To measure is to know
The best way to get insight in what happens is to measure what happens to your cpu and io. Microsoft SQL server has some tools like the Profiler and Execution plans in Management Studio that will tell you the duration of your query, number of read/writes and cpu usage. Also the execution plan will tell you which or IF indexes are being used. To your surprise you might see a table scan although you didn't expect it.
Say I have a table with a large number of rows and one column which I want to index can have one of 20 values. If I were to put an index on the column would it be large?
The index size will be proportional to the number of your rows and the length of the indexed values.
The index keeps not only the indexed value, but also some kind of a pointer to the row (ROWID in Oracle, LCID in PostgreSQL, primary key in InnoDB etc).
If you have 10,000 rows and a 1 distinct value, you will still have 10,000 records in your index.

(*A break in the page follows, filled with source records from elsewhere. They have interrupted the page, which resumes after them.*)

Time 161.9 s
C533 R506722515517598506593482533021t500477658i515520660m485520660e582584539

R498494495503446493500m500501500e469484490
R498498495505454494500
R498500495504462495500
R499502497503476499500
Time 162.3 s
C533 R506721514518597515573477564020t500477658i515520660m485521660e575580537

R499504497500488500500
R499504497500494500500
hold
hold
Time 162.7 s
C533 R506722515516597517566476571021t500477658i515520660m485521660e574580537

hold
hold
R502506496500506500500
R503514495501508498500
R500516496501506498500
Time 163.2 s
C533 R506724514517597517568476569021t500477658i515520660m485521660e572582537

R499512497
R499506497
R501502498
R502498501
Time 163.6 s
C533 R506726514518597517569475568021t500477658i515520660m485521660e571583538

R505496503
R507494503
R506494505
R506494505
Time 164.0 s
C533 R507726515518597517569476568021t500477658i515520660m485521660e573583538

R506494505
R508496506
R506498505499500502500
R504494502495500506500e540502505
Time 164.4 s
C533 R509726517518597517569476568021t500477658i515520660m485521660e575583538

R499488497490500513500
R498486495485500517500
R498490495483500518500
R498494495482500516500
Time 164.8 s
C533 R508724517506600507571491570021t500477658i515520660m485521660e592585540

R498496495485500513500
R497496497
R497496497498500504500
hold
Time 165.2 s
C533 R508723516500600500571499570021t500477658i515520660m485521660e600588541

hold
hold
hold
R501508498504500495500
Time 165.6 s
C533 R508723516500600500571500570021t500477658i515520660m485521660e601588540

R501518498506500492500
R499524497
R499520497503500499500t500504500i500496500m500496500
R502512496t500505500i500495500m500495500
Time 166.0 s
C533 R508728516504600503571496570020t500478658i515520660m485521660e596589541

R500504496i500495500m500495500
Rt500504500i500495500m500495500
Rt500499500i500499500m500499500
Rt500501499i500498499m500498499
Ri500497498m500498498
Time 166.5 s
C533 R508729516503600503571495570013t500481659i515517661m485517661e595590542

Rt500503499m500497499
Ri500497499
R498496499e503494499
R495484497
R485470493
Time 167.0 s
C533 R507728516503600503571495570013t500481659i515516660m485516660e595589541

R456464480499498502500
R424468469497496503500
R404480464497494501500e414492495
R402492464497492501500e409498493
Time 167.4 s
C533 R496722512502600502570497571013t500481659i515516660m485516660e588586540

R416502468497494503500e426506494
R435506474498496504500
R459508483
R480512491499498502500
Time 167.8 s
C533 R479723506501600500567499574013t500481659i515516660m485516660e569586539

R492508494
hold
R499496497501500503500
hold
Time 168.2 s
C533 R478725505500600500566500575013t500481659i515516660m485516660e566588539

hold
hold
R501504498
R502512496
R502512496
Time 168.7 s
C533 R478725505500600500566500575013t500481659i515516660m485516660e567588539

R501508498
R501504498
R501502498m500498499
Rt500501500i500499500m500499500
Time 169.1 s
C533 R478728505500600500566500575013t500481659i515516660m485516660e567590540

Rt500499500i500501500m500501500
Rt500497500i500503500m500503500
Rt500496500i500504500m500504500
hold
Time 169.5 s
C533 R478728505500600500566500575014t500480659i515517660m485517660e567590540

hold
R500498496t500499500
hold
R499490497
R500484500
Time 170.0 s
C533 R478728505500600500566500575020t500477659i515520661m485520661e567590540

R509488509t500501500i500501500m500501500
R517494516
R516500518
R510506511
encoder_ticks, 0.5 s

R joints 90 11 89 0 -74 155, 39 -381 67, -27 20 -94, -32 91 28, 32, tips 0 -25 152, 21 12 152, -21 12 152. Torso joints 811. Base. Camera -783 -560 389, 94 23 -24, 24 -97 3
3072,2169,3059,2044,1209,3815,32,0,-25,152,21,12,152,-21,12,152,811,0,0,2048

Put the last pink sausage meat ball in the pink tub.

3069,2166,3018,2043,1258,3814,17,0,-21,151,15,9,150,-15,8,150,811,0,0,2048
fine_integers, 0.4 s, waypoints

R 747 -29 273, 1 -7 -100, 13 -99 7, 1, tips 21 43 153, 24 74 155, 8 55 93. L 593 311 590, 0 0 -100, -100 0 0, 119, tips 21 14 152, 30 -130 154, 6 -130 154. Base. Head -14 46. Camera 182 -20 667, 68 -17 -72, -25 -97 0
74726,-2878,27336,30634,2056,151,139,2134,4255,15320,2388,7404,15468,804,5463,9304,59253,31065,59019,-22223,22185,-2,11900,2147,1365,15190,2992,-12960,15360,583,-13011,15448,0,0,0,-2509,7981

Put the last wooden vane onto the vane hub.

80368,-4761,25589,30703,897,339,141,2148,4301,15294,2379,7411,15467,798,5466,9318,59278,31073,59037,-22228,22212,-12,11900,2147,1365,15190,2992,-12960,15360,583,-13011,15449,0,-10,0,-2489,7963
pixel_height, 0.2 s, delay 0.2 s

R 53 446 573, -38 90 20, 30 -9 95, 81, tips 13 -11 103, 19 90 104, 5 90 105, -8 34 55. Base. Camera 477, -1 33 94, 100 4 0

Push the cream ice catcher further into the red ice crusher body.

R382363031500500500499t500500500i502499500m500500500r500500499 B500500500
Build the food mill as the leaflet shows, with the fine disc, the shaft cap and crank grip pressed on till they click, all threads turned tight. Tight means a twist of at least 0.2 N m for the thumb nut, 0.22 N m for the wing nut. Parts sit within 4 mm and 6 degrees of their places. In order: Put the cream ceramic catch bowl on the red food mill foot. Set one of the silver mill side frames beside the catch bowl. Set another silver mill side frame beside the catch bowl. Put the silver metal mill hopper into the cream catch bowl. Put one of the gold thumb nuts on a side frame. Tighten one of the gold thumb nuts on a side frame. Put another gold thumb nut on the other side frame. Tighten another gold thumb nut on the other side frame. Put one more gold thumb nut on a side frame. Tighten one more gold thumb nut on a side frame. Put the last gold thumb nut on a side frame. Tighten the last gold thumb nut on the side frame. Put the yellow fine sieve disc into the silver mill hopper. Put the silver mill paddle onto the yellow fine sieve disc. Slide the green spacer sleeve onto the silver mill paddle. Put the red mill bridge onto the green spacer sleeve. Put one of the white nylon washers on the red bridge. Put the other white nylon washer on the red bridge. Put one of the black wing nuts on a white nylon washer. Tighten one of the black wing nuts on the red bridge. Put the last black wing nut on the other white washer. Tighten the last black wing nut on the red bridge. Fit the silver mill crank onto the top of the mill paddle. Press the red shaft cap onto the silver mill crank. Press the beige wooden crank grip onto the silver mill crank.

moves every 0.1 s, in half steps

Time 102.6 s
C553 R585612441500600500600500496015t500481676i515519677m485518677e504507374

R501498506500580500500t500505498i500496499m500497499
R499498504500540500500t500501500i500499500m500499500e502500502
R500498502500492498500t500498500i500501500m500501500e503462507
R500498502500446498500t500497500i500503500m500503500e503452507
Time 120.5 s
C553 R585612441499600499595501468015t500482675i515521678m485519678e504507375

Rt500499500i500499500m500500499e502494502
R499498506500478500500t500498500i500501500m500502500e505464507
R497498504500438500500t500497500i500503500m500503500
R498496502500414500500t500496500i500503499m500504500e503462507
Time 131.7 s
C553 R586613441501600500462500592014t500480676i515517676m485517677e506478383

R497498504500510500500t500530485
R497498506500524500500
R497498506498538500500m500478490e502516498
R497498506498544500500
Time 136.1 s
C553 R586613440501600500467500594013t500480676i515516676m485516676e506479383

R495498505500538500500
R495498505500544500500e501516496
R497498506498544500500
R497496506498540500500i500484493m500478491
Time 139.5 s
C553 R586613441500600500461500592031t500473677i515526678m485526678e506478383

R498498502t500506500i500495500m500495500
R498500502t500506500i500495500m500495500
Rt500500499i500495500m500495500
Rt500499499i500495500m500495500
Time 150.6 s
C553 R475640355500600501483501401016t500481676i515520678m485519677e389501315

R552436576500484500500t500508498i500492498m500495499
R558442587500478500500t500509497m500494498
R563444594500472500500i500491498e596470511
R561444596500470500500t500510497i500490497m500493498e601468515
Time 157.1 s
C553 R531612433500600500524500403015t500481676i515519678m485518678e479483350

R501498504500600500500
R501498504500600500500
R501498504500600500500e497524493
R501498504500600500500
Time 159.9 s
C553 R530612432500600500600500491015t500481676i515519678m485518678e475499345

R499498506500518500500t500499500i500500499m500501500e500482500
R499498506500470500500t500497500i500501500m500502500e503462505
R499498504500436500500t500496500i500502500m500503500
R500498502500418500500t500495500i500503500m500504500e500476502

If so, why? If I were to partition the data into the data into 20 tables, one for each value of the column, the index size would be trivial but the indexing effect would be the same
In this case, you would come with 20 indexes being same in size in total as your original one.
This technique is sometimes used in fact in such called partitioned indexes. It has its advantages and drawbacks.
Standard b-tree indexes are best suited to fairly selective indexes, which this example would not be. You don't say what DBMS you are using; Oracle has another type of index called a bitmap index which is more suited to low-selectivity indexes in OLAP environments (since these indexes are expensive to maintain, making them unsuitable for OLTP environments).
The optimiser will decide bases on stats whether it thinks the index will help get the data in the fastest time; if it won't, the optmiser won't use it.
Partitioning is another strategy. In Oracle you can define a table as partitioned on some set of columns, and for the optimiser can automatically perform "partition elimination" like you suggest.
Sorry, I'm not quite sure what you mean by "large".
If your index is clustered, all the data for each record will be on the same leaf page, thereby creating the most efficient index available to your table as long as you write your queries against it properly.
If your index is non-clustered, then only the index related data will be on your leaf pages. Then, depending on suchs things as how many other indexes you have, coupled with details like your fill factor, your index may or may not be efficient. In general, if you don't have a ton of indexes on your table, you should be safe.
The efficiency of your index will also be determined by the data type of the 20 values you're speaking of going into the column. If those are pre-defined values, then their details should probably be in a lookup table with a simple primary key datatype (like Int/Number). Then add that column to your table as a foreign key with an index on the column.
Ultimately, you could have a perfect index on a column. But it's best use will be determined for the most part by the queries you write. So if your queries make use of the indexes, you're golden.
Indexes are purely for performance. If an index doesn't boost performance for the queries you're interested in, then it sucks.
As for disk usage, you have to weigh your concerns. Different SQL providers build indexes differently, but as a client, you generally trust that they do the best that can be done. In the case you're describing, a clustered index may be optimal for both size and performance.
It would be large enough to hold those values for all the rows, in a sorted order.
Say you have 20 different strings of 4 characters, and 1 million rows, it would at least be 4 million bytes (or 8 if 16-bit unicode) to hold those values.